Nael Barghouti, 67, has spent 44 years incarcerated by Israel, more than any other Palestinian. Jailed in 1978 for killing Israeli bus driver Mordechai Yekuel, he was freed after 33 years in 2011 in a previous swap but re-arrested three years later for violating the terms of his release by again engaging in terror activities.

Yekuel, 27, a bus driver who worked driving Palestinian workers to Tel Aviv and Ramat Gan, was murdered in his vehicle near Ramallah.

Barghouti is among 200 prisoners who will be deported along with their release.

Israel has said that Palestinians who have been convicted of killing Israelis should be permanently deported if they are freed under the Gaza ceasefire agreement, and would not be allowed to return to homes in the West Bank.

Barghouti, considered a senior figure in the terror group Hamas, is one of 217 prisoners on a list from the Israeli Justice Ministry, cited by the Palestinian prisoners’ association, of those to be sent abroad.

His wife, Iman Barghouti, who spent 10 years in an Israeli prison for plotting a suicide terror attack, said he would reject release if it meant being sent abroad: “I am sure he will refuse this,” she told Reuters.

There are 10,400 Palestinians in Israeli prisons, not including detainees arrested in Gaza during the last 15 months of war, according to the Palestinian Commission of Detainees’ Affairs and the Palestinian Prisoners’ Society.

War erupted on October 7, 2023, when Hamas led thousands of terrorists in an attack on southern Israel that killed 1,200 people, mostly civilians. During the assault, terrorists abducted 251 people as hostages to Gaza.

Hamas is due to release 33 hostages in the first six-week phase of the truce, including women, children, men over 50, and ill and wounded captives.

In return, Israel will release 1,167 people detained in Gaza during the war and 737 other prisoners from the West Bank, Jerusalem, or Gaza. Among them are hundreds of Palestinians who were convicted of deadly terror attacks on Israelis.
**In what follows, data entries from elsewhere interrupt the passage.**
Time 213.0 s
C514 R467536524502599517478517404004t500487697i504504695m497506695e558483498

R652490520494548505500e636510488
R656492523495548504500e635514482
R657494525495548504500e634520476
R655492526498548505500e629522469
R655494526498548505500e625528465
The first three Israeli hostages were freed on Sunday in return for 90 Palestinian detainees, though none of the most sensitive Palestinian prisoners were in that initial group.

Barghouti shares a common Palestinian surname with jailed political leader and Second Intifada terror mastermind Marwan Barghouti, a distant relative who is serving five life terms for orchestrating murders and who Israel has said will not be freed under the hostage-ceasefire agreement.
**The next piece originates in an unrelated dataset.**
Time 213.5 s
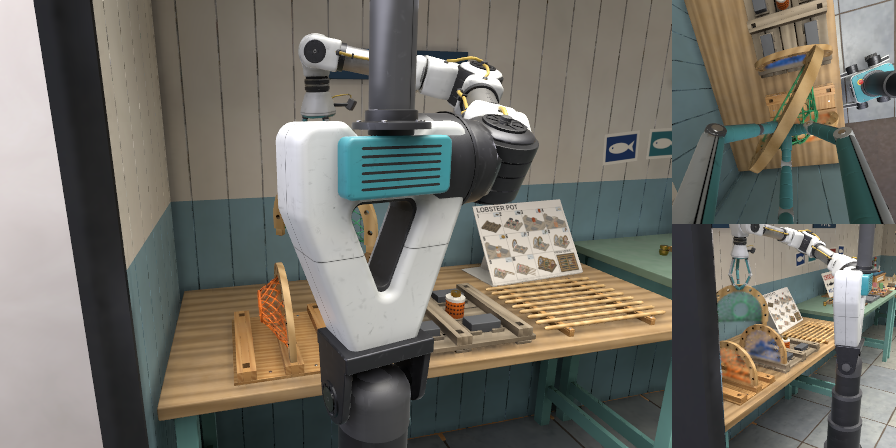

Nael Barghouti was one of 1,027 inmates released in a 2011 exchange for Gilad Shalit, an Israeli soldier who was abducted from Israel by Hamas in a cross-border attack and held captive for five years in the Gaza Strip.
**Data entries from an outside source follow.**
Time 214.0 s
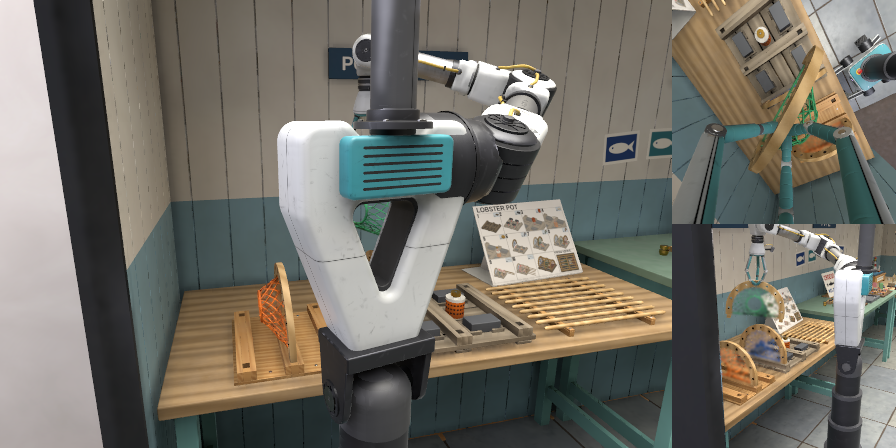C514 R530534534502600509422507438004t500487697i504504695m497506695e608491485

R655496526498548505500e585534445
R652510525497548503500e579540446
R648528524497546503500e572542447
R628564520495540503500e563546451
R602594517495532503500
Scores of Palestinians freed in that deal have since been rearrested for terror activities. Several Israelis were killed by terrorists freed in the Shalit deal. Among those freed under the deal was Yahya Sinwar, the Hamas Gaza leader who masterminded the October 7 invasion and massacre and was killed by Israel in Gaza late last year.

Many of the Shalit prisoners were rearrested after three Israeli teens, Gil-ad Shaer, Eyal Yifrach, and Naftali Fraenkel, were kidnapped and killed by a Hamas cell in the West Bank in 2014.

Barghouti, arrested in that sweep, subsequently served 30 months for Hamas membership. He completed the sentence on December 17, 2016, but was never released.

The Israel Defense Forces in 2022 said a military court had reinstated Barghouti’s original sentence on appeal, life plus 18 years.

The ruling followed an appeal by military prosecutors who argued Barghouti violated the terms of his release under the Shalit deal by possessing an unspecified large sum of money, allegedly funneled by a terror group. The appeal was also discussed earlier that year by the High Court of Justice before an appeals committee eventually ruled that Barghouti had indeed violated the terms of his release.

It is believed that 91 of the 251 hostages abducted by Hamas on October 7 remain in Gaza, including the bodies of at least 34 confirmed dead by the IDF.

The terror group released 105 civilians during a weeklong truce in late November 2023, and four hostages were released before that. Eight hostages have been rescued by troops alive, and the bodies of 40 hostages have also been recovered, including three mistakenly killed by the military as they tried to escape their captors.

Hamas is also holding two Israeli civilians who entered the Strip in 2014 and 2015, as well as the body of an IDF soldier who was killed in 2014.